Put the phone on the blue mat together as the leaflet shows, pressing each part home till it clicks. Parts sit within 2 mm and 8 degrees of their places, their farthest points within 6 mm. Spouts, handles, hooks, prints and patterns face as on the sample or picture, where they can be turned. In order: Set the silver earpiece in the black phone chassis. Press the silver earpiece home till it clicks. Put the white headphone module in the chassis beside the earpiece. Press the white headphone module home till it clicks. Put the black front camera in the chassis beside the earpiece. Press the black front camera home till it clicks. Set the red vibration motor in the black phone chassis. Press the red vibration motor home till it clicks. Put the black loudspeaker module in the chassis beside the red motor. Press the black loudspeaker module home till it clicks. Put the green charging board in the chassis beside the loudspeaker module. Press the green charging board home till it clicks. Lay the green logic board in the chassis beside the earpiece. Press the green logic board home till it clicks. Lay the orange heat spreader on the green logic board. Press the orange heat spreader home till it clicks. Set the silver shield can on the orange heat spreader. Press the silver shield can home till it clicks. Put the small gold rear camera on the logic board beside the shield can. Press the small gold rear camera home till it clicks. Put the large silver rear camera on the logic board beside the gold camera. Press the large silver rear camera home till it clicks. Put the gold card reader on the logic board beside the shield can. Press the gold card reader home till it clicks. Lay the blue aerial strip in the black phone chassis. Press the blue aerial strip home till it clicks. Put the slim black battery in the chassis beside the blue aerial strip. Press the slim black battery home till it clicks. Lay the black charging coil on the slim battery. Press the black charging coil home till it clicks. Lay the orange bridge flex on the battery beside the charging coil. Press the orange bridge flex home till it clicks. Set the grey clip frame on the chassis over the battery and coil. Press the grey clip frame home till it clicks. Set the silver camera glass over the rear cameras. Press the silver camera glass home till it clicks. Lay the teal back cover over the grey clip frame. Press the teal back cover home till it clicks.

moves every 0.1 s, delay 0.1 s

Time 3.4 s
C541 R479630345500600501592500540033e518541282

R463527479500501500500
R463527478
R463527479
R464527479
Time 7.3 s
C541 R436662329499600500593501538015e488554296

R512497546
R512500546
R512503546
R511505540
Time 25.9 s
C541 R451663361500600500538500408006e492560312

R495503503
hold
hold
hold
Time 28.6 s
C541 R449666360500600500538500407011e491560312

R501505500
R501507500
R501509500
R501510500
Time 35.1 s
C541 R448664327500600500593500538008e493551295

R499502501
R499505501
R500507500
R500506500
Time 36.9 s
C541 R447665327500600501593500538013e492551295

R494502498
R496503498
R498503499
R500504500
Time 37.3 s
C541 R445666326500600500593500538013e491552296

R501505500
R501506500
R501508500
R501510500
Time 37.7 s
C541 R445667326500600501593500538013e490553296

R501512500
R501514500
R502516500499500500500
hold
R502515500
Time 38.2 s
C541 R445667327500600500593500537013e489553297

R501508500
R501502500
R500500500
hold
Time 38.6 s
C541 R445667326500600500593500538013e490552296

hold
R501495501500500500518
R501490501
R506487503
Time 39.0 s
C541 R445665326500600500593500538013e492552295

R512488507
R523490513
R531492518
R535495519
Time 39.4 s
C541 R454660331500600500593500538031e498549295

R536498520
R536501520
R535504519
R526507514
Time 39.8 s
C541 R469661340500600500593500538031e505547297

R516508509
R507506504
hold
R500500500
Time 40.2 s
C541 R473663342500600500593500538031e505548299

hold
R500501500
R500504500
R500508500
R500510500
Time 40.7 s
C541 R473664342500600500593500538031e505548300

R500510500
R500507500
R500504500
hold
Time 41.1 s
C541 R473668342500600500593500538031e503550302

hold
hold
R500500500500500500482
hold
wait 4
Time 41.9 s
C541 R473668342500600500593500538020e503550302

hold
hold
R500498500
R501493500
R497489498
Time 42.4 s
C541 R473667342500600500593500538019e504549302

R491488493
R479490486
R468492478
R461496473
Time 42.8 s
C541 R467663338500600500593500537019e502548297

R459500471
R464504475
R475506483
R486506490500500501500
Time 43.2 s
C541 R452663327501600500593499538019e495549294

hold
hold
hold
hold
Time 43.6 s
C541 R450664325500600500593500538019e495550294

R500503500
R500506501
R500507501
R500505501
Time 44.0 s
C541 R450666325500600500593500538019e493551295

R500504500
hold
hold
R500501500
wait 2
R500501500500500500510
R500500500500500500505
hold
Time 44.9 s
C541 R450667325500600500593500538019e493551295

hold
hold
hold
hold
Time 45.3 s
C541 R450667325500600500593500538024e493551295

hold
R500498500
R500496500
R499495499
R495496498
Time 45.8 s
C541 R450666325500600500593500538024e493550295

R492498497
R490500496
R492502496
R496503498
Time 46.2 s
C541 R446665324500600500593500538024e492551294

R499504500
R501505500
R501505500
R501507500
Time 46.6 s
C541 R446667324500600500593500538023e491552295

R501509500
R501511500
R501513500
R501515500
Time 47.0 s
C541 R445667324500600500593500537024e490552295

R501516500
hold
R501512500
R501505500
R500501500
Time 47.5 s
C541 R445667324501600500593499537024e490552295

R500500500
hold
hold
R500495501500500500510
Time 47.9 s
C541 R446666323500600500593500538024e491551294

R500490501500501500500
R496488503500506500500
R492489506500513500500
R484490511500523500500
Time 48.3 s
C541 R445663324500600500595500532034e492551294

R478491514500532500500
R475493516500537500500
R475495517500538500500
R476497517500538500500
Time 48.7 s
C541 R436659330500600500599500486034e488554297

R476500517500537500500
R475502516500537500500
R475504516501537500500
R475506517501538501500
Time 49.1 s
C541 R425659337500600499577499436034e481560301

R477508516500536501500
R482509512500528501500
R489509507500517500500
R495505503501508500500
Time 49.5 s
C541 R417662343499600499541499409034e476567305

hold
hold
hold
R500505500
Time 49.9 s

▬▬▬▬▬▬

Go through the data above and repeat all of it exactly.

Put the phone on the blue mat together as the leaflet shows, pressing each part home till it clicks. Parts sit within 2 mm and 8 degrees of their places, their farthest points within 6 mm. Spouts, handles, hooks, prints and patterns face as on the sample or picture, where they can be turned. In order: Set the silver earpiece in the black phone chassis. Press the silver earpiece home till it clicks. Put the white headphone module in the chassis beside the earpiece. Press the white headphone module home till it clicks. Put the black front camera in the chassis beside the earpiece. Press the black front camera home till it clicks. Set the red vibration motor in the black phone chassis. Press the red vibration motor home till it clicks. Put the black loudspeaker module in the chassis beside the red motor. Press the black loudspeaker module home till it clicks. Put the green charging board in the chassis beside the loudspeaker module. Press the green charging board home till it clicks. Lay the green logic board in the chassis beside the earpiece. Press the green logic board home till it clicks. Lay the orange heat spreader on the green logic board. Press the orange heat spreader home till it clicks. Set the silver shield can on the orange heat spreader. Press the silver shield can home till it clicks. Put the small gold rear camera on the logic board beside the shield can. Press the small gold rear camera home till it clicks. Put the large silver rear camera on the logic board beside the gold camera. Press the large silver rear camera home till it clicks. Put the gold card reader on the logic board beside the shield can. Press the gold card reader home till it clicks. Lay the blue aerial strip in the black phone chassis. Press the blue aerial strip home till it clicks. Put the slim black battery in the chassis beside the blue aerial strip. Press the slim black battery home till it clicks. Lay the black charging coil on the slim battery. Press the black charging coil home till it clicks. Lay the orange bridge flex on the battery beside the charging coil. Press the orange bridge flex home till it clicks. Set the grey clip frame on the chassis over the battery and coil. Press the grey clip frame home till it clicks. Set the silver camera glass over the rear cameras. Press the silver camera glass home till it clicks. Lay the teal back cover over the grey clip frame. Press the teal back cover home till it clicks.

moves every 0.1 s, delay 0.1 s

Time 3.4 s
C541 R479630345500600501592500540033e518541282

R463527479500501500500
R463527478
R463527479
R464527479
Time 7.3 s
C541 R436662329499600500593501538015e488554296

R512497546
R512500546
R512503546
R511505540
Time 25.9 s
C541 R451663361500600500538500408006e492560312

R495503503
hold
hold
hold
Time 28.6 s
C541 R449666360500600500538500407011e491560312

R501505500
R501507500
R501509500
R501510500
Time 35.1 s
C541 R448664327500600500593500538008e493551295

R499502501
R499505501
R500507500
R500506500
Time 36.9 s
C541 R447665327500600501593500538013e492551295

R494502498
R496503498
R498503499
R500504500
Time 37.3 s
C541 R445666326500600500593500538013e491552296

R501505500
R501506500
R501508500
R501510500
Time 37.7 s
C541 R445667326500600501593500538013e490553296

R501512500
R501514500
R502516500499500500500
hold
R502515500
Time 38.2 s
C541 R445667327500600500593500537013e489553297

R501508500
R501502500
R500500500
hold
Time 38.6 s
C541 R445667326500600500593500538013e490552296

hold
R501495501500500500518
R501490501
R506487503
Time 39.0 s
C541 R445665326500600500593500538013e492552295

R512488507
R523490513
R531492518
R535495519
Time 39.4 s
C541 R454660331500600500593500538031e498549295

R536498520
R536501520
R535504519
R526507514
Time 39.8 s
C541 R469661340500600500593500538031e505547297

R516508509
R507506504
hold
R500500500
Time 40.2 s
C541 R473663342500600500593500538031e505548299

hold
R500501500
R500504500
R500508500
R500510500
Time 40.7 s
C541 R473664342500600500593500538031e505548300

R500510500
R500507500
R500504500
hold
Time 41.1 s
C541 R473668342500600500593500538031e503550302

hold
hold
R500500500500500500482
hold
wait 4
Time 41.9 s
C541 R473668342500600500593500538020e503550302

hold
hold
R500498500
R501493500
R497489498
Time 42.4 s
C541 R473667342500600500593500538019e504549302

R491488493
R479490486
R468492478
R461496473
Time 42.8 s
C541 R467663338500600500593500537019e502548297

R459500471
R464504475
R475506483
R486506490500500501500
Time 43.2 s
C541 R452663327501600500593499538019e495549294

hold
hold
hold
hold
Time 43.6 s
C541 R450664325500600500593500538019e495550294

R500503500
R500506501
R500507501
R500505501
Time 44.0 s
C541 R450666325500600500593500538019e493551295

R500504500
hold
hold
R500501500
wait 2
R500501500500500500510
R500500500500500500505
hold
Time 44.9 s
C541 R450667325500600500593500538019e493551295

hold
hold
hold
hold
Time 45.3 s
C541 R450667325500600500593500538024e493551295

hold
R500498500
R500496500
R499495499
R495496498
Time 45.8 s
C541 R450666325500600500593500538024e493550295

R492498497
R490500496
R492502496
R496503498
Time 46.2 s
C541 R446665324500600500593500538024e492551294

R499504500
R501505500
R501505500
R501507500
Time 46.6 s
C541 R446667324500600500593500538023e491552295

R501509500
R501511500
R501513500
R501515500
Time 47.0 s
C541 R445667324500600500593500537024e490552295

R501516500
hold
R501512500
R501505500
R500501500
Time 47.5 s
C541 R445667324501600500593499537024e490552295

R500500500
hold
hold
R500495501500500500510
Time 47.9 s
C541 R446666323500600500593500538024e491551294

R500490501500501500500
R496488503500506500500
R492489506500513500500
R484490511500523500500
Time 48.3 s
C541 R445663324500600500595500532034e492551294

R478491514500532500500
R475493516500537500500
R475495517500538500500
R476497517500538500500
Time 48.7 s
C541 R436659330500600500599500486034e488554297

R476500517500537500500
R475502516500537500500
R475504516501537500500
R475506517501538501500
Time 49.1 s
C541 R425659337500600499577499436034e481560301

R477508516500536501500
R482509512500528501500
R489509507500517500500
R495505503501508500500
Time 49.5 s
C541 R417662343499600499541499409034e476567305

hold
hold
hold
R500505500
Time 49.9 s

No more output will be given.